The complaints focused around high fuel and airport service prices, as well as airport access. In some cases, pilots couldn’t easily determine the prices at some airports, while in others, they said prices changed between the time they called an FBO and when they arrived. Mead said the association saw a pattern where only a single FBO ran everything and set rules that included the need to purchase high-priced fuel or pay a ramp fee after landing. He said some airports even told tenants they’d need to buy fuel from the single airport FBO or face eviction. Mead said AOPA began talking to FAA in early 2017 because these airports accepted AIP money. The grant assurances that came with the money demanded fair pricing policies, if the airport sponsor was correctly handling its due diligence responsibilities of course.

The FAA’s Q&A was the result of many months of discussions. While it offers airport sponsors details on what they can and cannot do in relation to prices and access, the inside message is that airport sponsors have not been paying close enough attention to operations on their airports, perhaps due to fear of overstepping their authority. This new FAA document holds the airport sponsors as accountable while also putting FBOs on notice about the un-crossable lines of authority.
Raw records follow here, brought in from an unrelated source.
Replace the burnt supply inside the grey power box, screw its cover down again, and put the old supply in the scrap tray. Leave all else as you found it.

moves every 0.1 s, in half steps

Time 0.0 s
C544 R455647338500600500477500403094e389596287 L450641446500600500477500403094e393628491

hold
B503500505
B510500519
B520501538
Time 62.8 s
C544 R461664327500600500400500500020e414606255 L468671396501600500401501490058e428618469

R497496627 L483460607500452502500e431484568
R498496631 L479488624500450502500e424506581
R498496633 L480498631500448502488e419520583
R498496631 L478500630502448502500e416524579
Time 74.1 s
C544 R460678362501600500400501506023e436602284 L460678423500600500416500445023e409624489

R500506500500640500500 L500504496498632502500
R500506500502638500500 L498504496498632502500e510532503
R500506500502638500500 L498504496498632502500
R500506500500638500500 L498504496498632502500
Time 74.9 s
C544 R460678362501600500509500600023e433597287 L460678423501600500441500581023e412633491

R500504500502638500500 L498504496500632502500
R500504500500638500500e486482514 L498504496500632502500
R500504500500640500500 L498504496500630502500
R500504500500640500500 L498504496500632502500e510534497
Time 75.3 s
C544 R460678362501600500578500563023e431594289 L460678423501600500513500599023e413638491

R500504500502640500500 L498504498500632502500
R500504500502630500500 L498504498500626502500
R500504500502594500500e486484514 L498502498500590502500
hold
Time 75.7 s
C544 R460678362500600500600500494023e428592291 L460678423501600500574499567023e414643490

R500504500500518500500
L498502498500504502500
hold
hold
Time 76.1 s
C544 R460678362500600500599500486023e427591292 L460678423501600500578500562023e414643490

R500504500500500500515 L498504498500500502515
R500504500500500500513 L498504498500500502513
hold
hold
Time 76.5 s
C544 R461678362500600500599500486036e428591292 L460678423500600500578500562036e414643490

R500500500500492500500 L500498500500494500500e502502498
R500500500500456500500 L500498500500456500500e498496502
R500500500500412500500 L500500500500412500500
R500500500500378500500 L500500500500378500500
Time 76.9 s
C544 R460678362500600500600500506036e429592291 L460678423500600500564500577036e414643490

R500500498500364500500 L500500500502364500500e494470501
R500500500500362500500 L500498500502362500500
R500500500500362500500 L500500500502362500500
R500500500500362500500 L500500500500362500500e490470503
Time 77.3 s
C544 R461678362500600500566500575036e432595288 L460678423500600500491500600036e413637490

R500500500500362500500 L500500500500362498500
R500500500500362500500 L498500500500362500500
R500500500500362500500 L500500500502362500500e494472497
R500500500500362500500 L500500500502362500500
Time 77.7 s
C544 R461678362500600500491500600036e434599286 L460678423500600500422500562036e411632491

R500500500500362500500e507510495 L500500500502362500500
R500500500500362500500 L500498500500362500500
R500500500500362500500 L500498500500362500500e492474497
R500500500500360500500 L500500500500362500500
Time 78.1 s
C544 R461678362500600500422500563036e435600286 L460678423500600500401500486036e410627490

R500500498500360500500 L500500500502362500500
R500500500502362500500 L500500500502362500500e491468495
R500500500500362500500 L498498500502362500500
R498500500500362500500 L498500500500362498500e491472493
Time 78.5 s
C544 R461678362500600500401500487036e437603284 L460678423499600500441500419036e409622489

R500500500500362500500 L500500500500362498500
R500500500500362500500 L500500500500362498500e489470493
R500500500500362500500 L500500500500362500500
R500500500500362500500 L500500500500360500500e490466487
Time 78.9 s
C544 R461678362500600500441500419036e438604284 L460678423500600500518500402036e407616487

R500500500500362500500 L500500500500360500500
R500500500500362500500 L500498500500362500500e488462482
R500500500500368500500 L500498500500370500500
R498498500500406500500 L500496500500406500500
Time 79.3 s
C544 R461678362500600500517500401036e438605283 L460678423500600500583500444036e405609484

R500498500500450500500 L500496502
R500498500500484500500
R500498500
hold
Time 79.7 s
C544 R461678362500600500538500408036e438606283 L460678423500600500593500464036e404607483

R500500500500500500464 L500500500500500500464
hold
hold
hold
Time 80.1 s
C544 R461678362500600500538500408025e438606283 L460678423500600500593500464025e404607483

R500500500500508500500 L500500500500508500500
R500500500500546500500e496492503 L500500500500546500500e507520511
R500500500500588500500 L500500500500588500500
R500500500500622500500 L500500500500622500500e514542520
Question 6 in the FAA document offers 11 steps any airport sponsor can consider when trying to resolve pricing or access, or simply while conducting their local due diligence. Items like publicly disclosing rates and charges for airport access and services, retaining exclusive control over ramp areas and perhaps establishing different categories of FBOs on the same airport that provide different levels of service.

Justin Barkowski, another AOPA attorney told the story of Heber City airport (HCR) southeast of Salt Lake City, the facility that received more complaints than any other airport. In an attempt to quash user complaints over high prices, airport management initiated steps to install a self-serve fuel system, although that move would have violated the airport’s minimum standards already in place. However, the airport worked with local city governance and amended the minimum standards to allow self-serve fueling. In response, Barkowski said the current FBO sued the airport to halt the self-serve installation.

While not all problems on any airport can be easily solved with the publication of the FAA’s document, Mead said, “I think the FAA has taken a very important first step and it was welcome and very much needed. I think AOPA has awakened FAA to this problem and they needed to be awakened. Airports should be about transparency [of operations] and getting [sponsors] smart about what tools are in their toolbox to promote competition and exercise their own due diligence and oversite. I hope this document will do that.”

“AOPA plans to push very hard on alternative airport access because that represents a lot of economic power,” he continued. He also mentioned speaking on access and pricing at a recent NATA conference. “I think they listened and we had a good healthy dialogue. We’ll be in conversations with NATA over the coming months. We’re all in this boat together.”